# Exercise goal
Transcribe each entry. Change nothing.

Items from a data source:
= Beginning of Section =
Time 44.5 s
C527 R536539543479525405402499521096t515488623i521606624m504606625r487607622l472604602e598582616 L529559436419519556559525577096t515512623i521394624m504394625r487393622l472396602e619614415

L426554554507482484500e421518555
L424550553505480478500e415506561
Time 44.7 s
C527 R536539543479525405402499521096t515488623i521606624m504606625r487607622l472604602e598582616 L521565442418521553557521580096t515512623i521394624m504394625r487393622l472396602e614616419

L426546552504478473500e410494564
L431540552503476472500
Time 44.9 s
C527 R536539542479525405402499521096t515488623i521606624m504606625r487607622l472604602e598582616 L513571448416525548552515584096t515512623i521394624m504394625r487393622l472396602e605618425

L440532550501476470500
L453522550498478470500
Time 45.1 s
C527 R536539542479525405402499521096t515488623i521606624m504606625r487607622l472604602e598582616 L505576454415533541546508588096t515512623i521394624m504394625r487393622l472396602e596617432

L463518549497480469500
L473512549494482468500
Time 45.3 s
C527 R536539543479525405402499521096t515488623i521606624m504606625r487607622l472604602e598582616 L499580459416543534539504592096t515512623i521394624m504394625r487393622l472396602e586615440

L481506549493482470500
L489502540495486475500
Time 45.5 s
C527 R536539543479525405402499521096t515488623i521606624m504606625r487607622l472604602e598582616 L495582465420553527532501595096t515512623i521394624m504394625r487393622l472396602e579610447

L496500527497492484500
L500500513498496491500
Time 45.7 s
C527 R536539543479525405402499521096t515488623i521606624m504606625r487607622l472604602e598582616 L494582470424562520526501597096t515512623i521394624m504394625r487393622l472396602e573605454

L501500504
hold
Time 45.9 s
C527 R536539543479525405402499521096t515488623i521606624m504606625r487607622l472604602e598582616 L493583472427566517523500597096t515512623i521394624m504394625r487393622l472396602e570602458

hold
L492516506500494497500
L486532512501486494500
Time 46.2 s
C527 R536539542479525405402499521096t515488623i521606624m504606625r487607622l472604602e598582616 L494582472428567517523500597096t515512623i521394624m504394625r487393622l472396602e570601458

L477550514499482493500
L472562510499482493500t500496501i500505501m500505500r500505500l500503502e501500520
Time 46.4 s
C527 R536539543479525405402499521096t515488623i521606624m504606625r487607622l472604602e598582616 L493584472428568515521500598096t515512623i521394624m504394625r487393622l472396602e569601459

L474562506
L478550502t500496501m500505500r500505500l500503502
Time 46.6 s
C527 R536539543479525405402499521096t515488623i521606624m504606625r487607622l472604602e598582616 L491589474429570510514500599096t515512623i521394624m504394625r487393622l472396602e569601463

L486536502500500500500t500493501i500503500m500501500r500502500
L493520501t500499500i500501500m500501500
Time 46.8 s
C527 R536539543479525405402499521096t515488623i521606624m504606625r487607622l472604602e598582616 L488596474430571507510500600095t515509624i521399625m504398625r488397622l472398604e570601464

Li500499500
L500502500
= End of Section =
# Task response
Time 44.5 s
C527 R536539543479525405402499521096t515488623i521606624m504606625r487607622l472604602e598582616 L529559436419519556559525577096t515512623i521394624m504394625r487393622l472396602e619614415

L426554554507482484500e421518555
L424550553505480478500e415506561
Time 44.7 s
C527 R536539543479525405402499521096t515488623i521606624m504606625r487607622l472604602e598582616 L521565442418521553557521580096t515512623i521394624m504394625r487393622l472396602e614616419

L426546552504478473500e410494564
L431540552503476472500
Time 44.9 s
C527 R536539542479525405402499521096t515488623i521606624m504606625r487607622l472604602e598582616 L513571448416525548552515584096t515512623i521394624m504394625r487393622l472396602e605618425

L440532550501476470500
L453522550498478470500
Time 45.1 s
C527 R536539542479525405402499521096t515488623i521606624m504606625r487607622l472604602e598582616 L505576454415533541546508588096t515512623i521394624m504394625r487393622l472396602e596617432

L463518549497480469500
L473512549494482468500
Time 45.3 s
C527 R536539543479525405402499521096t515488623i521606624m504606625r487607622l472604602e598582616 L499580459416543534539504592096t515512623i521394624m504394625r487393622l472396602e586615440

L481506549493482470500
L489502540495486475500
Time 45.5 s
C527 R536539543479525405402499521096t515488623i521606624m504606625r487607622l472604602e598582616 L495582465420553527532501595096t515512623i521394624m504394625r487393622l472396602e579610447

L496500527497492484500
L500500513498496491500
Time 45.7 s
C527 R536539543479525405402499521096t515488623i521606624m504606625r487607622l472604602e598582616 L494582470424562520526501597096t515512623i521394624m504394625r487393622l472396602e573605454

L501500504
hold
Time 45.9 s
C527 R536539543479525405402499521096t515488623i521606624m504606625r487607622l472604602e598582616 L493583472427566517523500597096t515512623i521394624m504394625r487393622l472396602e570602458

hold
L492516506500494497500
L486532512501486494500
Time 46.2 s
C527 R536539542479525405402499521096t515488623i521606624m504606625r487607622l472604602e598582616 L494582472428567517523500597096t515512623i521394624m504394625r487393622l472396602e570601458

L477550514499482493500
L472562510499482493500t500496501i500505501m500505500r500505500l500503502e501500520
Time 46.4 s
C527 R536539543479525405402499521096t515488623i521606624m504606625r487607622l472604602e598582616 L493584472428568515521500598096t515512623i521394624m504394625r487393622l472396602e569601459

L474562506
L478550502t500496501m500505500r500505500l500503502
Time 46.6 s
C527 R536539543479525405402499521096t515488623i521606624m504606625r487607622l472604602e598582616 L491589474429570510514500599096t515512623i521394624m504394625r487393622l472396602e569601463

L486536502500500500500t500493501i500503500m500501500r500502500
L493520501t500499500i500501500m500501500
Time 46.8 s
C527 R536539543479525405402499521096t515488623i521606624m504606625r487607622l472604602e598582616 L488596474430571507510500600095t515509624i521399625m504398625r488397622l472398604e570601464

Li500499500
L500502500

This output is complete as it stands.